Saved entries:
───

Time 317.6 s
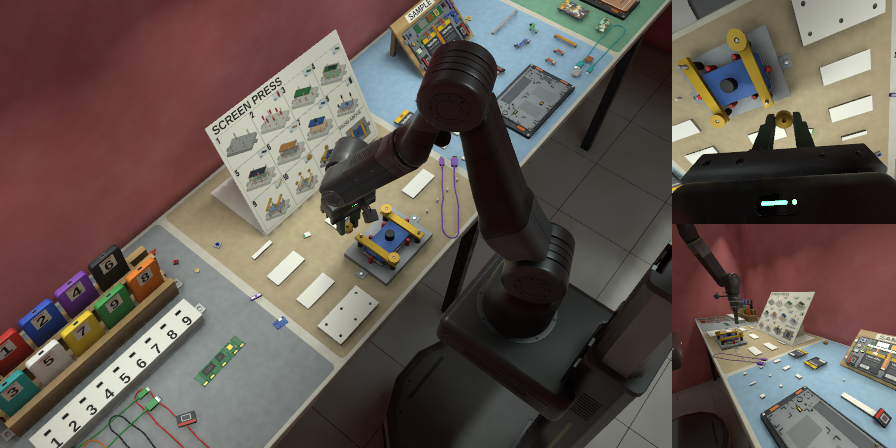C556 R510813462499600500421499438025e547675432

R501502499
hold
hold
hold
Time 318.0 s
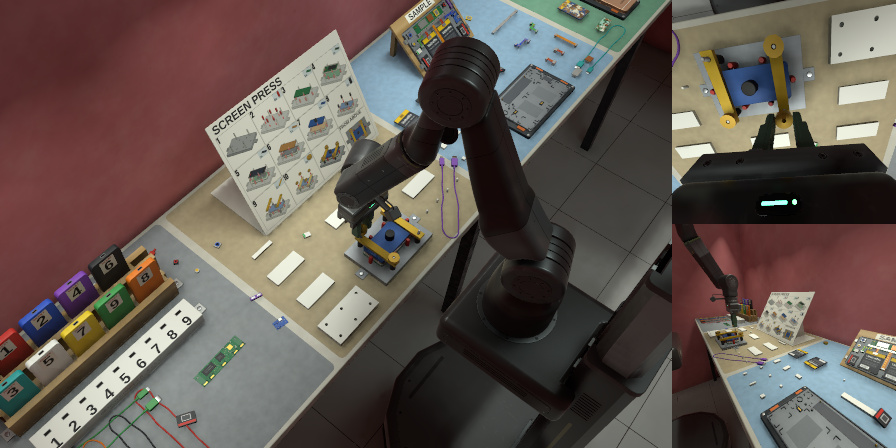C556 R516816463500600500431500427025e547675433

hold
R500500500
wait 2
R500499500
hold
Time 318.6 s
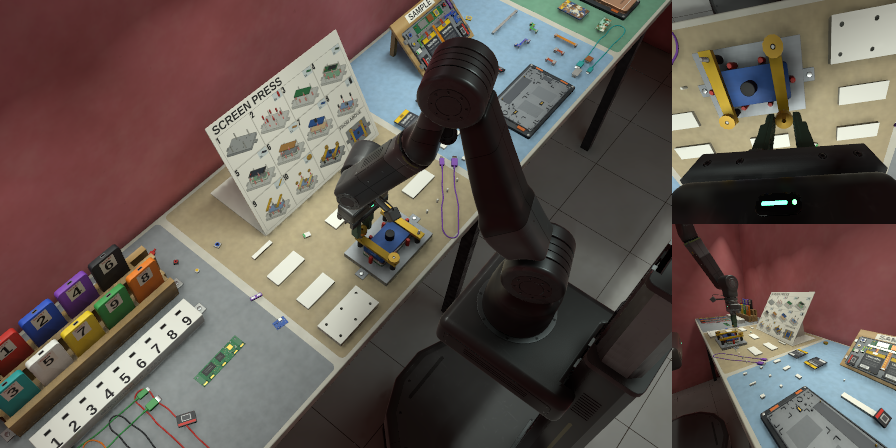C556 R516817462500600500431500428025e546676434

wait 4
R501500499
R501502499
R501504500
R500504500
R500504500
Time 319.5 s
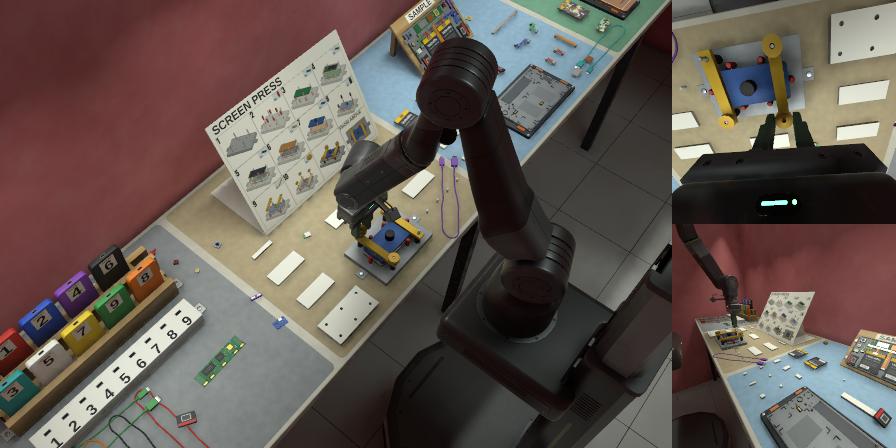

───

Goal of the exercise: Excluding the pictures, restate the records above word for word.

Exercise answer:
Time 317.6 s
C556 R510813462499600500421499438025e547675432

R501502499
hold
hold
hold
Time 318.0 s
C556 R516816463500600500431500427025e547675433

hold
R500500500
wait 2
R500499500
hold
Time 318.6 s
C556 R516817462500600500431500428025e546676434

wait 4
R501500499
R501502499
R501504500
R500504500
R500504500
Time 319.5 s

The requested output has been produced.